後藤氏によると、以前のヨーロッパとアメリカの研究では、「より多くの果物と野菜を食べると、心血管疾患の発生率と全死因死亡のリスクを効果的に減らすことができる」ことが確認されていました.
しかし、西洋人の遺伝、ライフスタイル、食事はアジア人とは異なります。
日本の研究では、科学者は 40 歳から 69 歳までの男女 95,000 人のボランティアを選びました。ボランティアは、1990 年から 1993 年の間に日本の 11 の都道府県と市に住んでいました。
がん、心血管疾患、肝臓障害のある人を除外した後、残りのボランティアは長期アンケート調査のために選ばれました。
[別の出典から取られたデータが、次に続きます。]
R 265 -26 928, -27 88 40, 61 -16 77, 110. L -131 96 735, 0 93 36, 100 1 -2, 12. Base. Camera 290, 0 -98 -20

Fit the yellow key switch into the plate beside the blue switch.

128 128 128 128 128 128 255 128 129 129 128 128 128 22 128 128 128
研究者はアンケートの結果を収集し、参加者の毎日の果物と野菜の摂取量に関する統計をまとめました。
参加者は、摂取量に基づいて、最高から最低まで 5 つのグループに分けられました。果物と野菜の摂取量が最も少なかったグループを対照群とし、他のグループと比較して、全死因、がん、心血管疾患、呼吸器疾患によるその後の死亡リスクを調べました。
研究開始から 20 年後の 2018 年の追跡調査の結果、果物と野菜の摂取量が多いグループでは、全死因のリスクが少なくとも 8 〜 9% 減少したことが明らかになりました。一方、心血管疾患による死亡リスクは 9% 減少しました。
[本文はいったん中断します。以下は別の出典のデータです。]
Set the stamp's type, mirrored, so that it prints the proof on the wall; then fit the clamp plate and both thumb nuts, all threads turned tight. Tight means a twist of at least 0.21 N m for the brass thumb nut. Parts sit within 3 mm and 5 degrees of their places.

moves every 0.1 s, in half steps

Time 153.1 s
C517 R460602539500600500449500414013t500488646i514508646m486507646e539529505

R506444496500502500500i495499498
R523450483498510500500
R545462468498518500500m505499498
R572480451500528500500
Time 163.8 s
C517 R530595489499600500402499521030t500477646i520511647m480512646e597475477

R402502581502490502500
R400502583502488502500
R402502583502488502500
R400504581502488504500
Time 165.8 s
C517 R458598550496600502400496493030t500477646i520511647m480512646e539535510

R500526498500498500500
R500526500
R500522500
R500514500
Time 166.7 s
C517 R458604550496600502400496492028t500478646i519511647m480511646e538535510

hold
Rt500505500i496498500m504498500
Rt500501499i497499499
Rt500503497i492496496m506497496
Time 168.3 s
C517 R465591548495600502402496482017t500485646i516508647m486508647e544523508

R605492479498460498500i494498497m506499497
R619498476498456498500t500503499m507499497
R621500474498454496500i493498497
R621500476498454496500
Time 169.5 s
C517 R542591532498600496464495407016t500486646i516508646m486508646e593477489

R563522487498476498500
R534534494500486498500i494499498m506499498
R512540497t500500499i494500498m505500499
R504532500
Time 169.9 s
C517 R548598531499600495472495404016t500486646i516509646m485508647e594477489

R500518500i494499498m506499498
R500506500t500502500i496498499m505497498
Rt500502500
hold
果物の摂取量を分析したところ、最も摂取量の多いグループでは全死亡のリスクが8%減少し、心血管疾患による死亡のリスクが13%減少したことがわかりました。特に女性の参加者に顕著でした。(関連:ブルーゾーンダイエットで健康を改善し、寿命を延ばします。)
ボランティアの野菜摂取量を調べたところ、野菜を最も多く摂取したグループは、最も摂取量が少なかったグループよりも死亡リスクが 7% 低いことがわかりました。
また、男性と女性の参加者の死亡率を別々に分析したところ、男性の果物摂取量が多いほど、呼吸器死亡率が低いことが明らかになりました。女性でも同じことが、心血管死亡率の低下と関連していました。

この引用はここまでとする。